The 2025 edition of ACETECH Mumbai closed with a clear message: India’s construction and design fraternity is using trade fairs not just to transact, but to recalibrate innovation pipelines through direct market and stakeholder feedback.
Hosted at NESCO, Bombay Exhibition Centre, by ABEC Exhibitions & Conferences, ACETECH Mumbai 2025 reaffirmed its role as a convergence point for architects, developers, interior designers, engineers and solution providers. While the platform continues to offer scale in terms of footfalls and product categories, its real value is now measured in how effectively it helps the industry address present-day challenges around performance, sustainability and usability in the built environment.
The push towards denser cities, higher specification buildings and stricter performance expectations has elevated the importance of integrated, system-based solutions. Stakeholders are looking beyond standalone products to combinations that can optimise energy use, extend lifecycle performance and support better user experience. ACETECH’s mix of exhibition zones, discussion forums and networking programmes reflected this shift: the show functioned as a working laboratory where new ideas, prototypes and finished products were continuously tested against real project realities.
Across the halls, participating brands used the platform to position launches in a more solution-oriented context. Hettich’s presence, built around its SpinLines family, highlighted RoomSpin as a key interior innovation for optimising storage and movement within compact and premium spaces, complemented by Table Extension and Linear Drawer System solutions. Together, these underlined how hardware innovation directly influences planning flexibility for kitchens and living areas.
In appliances, Liebherr focused on its Fully Integrated range now manufactured in India and BIS-certified, aiming to align global technology standards with local application needs. As Kapil Agarwal observed: “Acetech is an important platform for us to engage with architects and interior designers — the key influencers who shape consumer preferences in premium home design.” He further noted the positioning of the range as “a perfect expression of what we call ‘invisible luxury’ — where technology, aesthetics, and performance blend seamlessly into modern living spaces.” This approach, strengthened through The Design Circle by Liebherr, positions the brand’s engagement with the design community as a long-term ecosystem-building exercise rather than a single-event presence.
Façade and external envelope solutions also gained prominence. VIVA’s launch of 0.7 mm Aluminium Louvers and Baffles at the show targeted both interior and exterior applications, signalling how metal systems are evolving to balance aesthetics with durability and maintainability. By aligning design flexibility with technical precision, such offerings respond to growing expectations around façade performance across commercial, institutional and high-end residential projects.
For several exhibitors, the most critical outcome lay in the quality of dialogue with specifiers.

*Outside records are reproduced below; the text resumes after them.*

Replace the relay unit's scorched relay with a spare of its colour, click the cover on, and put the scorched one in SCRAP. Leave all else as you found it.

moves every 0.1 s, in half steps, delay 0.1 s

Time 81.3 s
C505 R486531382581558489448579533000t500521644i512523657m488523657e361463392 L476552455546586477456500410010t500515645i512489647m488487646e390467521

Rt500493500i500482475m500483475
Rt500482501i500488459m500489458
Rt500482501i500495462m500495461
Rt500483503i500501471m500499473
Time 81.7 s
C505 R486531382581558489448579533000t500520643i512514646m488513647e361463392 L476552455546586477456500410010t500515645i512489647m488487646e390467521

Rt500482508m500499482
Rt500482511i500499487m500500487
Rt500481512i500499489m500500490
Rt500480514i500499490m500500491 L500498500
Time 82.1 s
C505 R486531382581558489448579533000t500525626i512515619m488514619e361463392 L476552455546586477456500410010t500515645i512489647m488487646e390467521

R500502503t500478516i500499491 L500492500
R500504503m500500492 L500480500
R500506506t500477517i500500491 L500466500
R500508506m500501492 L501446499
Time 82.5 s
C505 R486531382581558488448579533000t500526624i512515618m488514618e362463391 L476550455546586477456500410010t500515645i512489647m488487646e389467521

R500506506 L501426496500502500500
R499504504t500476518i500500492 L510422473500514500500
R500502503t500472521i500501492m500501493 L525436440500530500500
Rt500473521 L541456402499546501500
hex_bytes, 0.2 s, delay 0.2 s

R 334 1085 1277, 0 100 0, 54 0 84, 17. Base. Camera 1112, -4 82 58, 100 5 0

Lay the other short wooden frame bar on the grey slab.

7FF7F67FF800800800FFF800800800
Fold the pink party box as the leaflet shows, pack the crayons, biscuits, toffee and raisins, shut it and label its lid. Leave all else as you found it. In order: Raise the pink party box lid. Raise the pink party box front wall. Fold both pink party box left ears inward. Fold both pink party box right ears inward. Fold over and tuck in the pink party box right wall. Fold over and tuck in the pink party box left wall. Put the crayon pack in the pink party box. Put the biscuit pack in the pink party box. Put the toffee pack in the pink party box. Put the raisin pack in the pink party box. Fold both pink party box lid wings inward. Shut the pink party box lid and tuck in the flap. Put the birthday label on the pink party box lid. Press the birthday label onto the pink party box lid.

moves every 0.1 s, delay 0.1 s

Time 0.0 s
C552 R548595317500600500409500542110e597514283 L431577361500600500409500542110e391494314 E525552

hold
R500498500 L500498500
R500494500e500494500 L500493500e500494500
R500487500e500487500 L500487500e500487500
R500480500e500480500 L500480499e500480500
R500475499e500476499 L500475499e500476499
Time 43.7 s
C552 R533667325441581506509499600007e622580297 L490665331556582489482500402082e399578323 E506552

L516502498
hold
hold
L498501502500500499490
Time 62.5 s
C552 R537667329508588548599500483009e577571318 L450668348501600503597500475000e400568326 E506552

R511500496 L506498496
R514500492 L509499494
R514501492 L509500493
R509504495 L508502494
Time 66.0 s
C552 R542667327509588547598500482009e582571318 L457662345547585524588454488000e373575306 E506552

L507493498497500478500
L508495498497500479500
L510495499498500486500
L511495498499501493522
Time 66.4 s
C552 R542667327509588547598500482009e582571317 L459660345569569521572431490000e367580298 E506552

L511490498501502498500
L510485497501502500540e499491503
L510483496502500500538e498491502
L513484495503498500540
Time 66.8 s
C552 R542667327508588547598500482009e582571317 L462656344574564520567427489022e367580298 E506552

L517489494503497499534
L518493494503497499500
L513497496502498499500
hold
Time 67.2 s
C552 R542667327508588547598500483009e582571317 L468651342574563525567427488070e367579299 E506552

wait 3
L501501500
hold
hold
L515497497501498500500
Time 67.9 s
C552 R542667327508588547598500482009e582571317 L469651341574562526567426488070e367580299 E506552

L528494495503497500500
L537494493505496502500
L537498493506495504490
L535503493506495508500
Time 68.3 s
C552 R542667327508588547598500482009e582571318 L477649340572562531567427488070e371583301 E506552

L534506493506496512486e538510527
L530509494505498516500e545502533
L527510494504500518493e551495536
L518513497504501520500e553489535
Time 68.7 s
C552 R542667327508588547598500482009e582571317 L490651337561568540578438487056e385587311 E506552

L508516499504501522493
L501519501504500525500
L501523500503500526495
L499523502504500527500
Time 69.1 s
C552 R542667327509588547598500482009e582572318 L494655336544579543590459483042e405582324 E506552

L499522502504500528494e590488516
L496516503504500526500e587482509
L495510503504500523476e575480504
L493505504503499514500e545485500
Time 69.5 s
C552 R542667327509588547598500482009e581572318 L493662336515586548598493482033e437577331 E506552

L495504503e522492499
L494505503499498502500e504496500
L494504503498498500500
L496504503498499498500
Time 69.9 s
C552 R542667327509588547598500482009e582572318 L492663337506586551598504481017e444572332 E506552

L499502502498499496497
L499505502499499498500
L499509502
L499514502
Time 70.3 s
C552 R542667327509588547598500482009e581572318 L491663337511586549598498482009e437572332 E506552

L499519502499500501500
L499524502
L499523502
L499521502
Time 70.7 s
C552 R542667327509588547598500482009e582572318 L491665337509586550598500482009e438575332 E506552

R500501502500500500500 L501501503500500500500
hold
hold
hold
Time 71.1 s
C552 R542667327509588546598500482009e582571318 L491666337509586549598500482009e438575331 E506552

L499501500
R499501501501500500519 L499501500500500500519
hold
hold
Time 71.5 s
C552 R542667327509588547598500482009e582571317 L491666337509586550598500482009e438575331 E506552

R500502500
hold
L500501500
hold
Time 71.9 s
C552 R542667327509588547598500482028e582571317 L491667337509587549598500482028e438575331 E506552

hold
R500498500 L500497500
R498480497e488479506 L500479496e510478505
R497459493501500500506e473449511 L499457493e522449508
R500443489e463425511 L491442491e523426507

From the locks and architectural solutions vertical of Godrej, Shyam Motwani underlined the strategic value of the platform: “Events such as ACETECH Mumbai 2025 play a far more strategic role for us than simply being a showcase. They act as an intensive, real-time innovation lab where we receive direct, unfiltered inputs from architects, interior designers, developers and end users.” He added that “this annual exhibition participation has strengthened our co-creation approach with the design and architecture community, ensuring that each new introduction is rooted in practical user needs rather than assumptions.”
Pidilite approached the event with a strong focus on technical outreach and awareness-building across categories. Describing the engagement model, Mehul Parekh explained: “It is a 360-degree approach. Events like ACETECH help us reach a large section of the fraternity, and our 4,000 sq ft stall here showcases a wide range of Pidilite’s CC solutions.” Linking this visibility to performance outcomes, he emphasised the importance of “energy-efficient façades… especially in air-conditioned environments like hospitals, hotels, commercial buildings and even residential spaces,” referencing solutions such as WalAce and Deco InsuPanel that aim to reduce cooling loads while enhancing façade durability and finish.
Taken together, these perspectives indicate that ACETECH Mumbai 2025 delivered more than a conventional exhibition cycle. For brands across categories, the event acted as a feedback-rich checkpoint in the product development journey, providing direction on design preferences, application challenges and stakeholder expectations. As the construction and interiors industry continues to evolve towards higher technical and experiential benchmarks, such platforms are likely to remain integral to how companies validate ideas, refine offerings and strengthen partnerships with the design and engineering community.